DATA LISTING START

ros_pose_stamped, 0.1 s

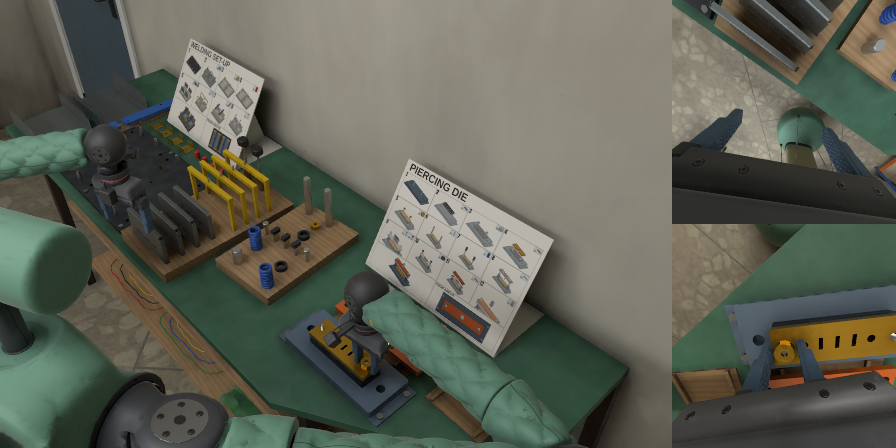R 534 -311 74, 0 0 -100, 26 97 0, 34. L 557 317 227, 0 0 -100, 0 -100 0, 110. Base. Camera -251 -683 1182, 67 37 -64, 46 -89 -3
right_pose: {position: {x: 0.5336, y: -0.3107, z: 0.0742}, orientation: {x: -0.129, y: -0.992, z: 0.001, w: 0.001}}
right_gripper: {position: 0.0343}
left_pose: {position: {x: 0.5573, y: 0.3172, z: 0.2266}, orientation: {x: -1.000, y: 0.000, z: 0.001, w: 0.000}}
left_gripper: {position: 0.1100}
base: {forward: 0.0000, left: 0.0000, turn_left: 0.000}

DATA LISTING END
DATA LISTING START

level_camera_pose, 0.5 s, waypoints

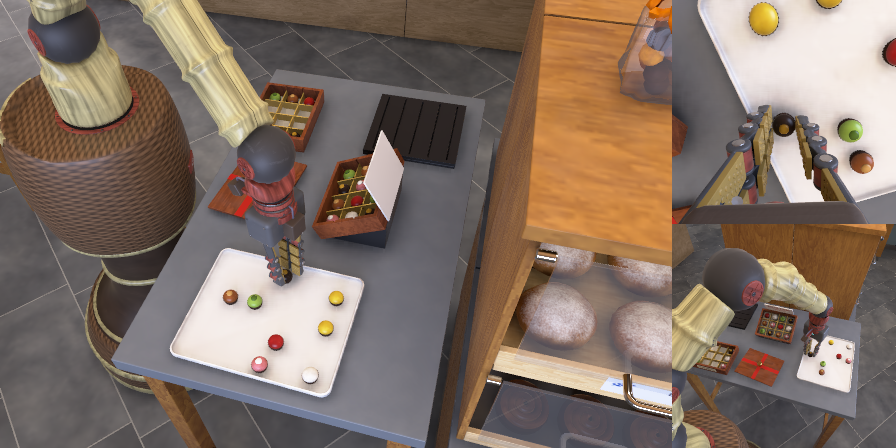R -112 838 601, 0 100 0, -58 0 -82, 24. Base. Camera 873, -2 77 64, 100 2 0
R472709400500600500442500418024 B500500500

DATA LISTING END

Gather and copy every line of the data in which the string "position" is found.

right_pose: {position: {x: 0.5336, y: -0.3107, z: 0.0742}, orientation: {x: -0.129, y: -0.992, z: 0.001, w: 0.001}}
right_gripper: {position: 0.0343}
left_pose: {position: {x: 0.5573, y: 0.3172, z: 0.2266}, orientation: {x: -1.000, y: 0.000, z: 0.001, w: 0.000}}
left_gripper: {position: 0.1100}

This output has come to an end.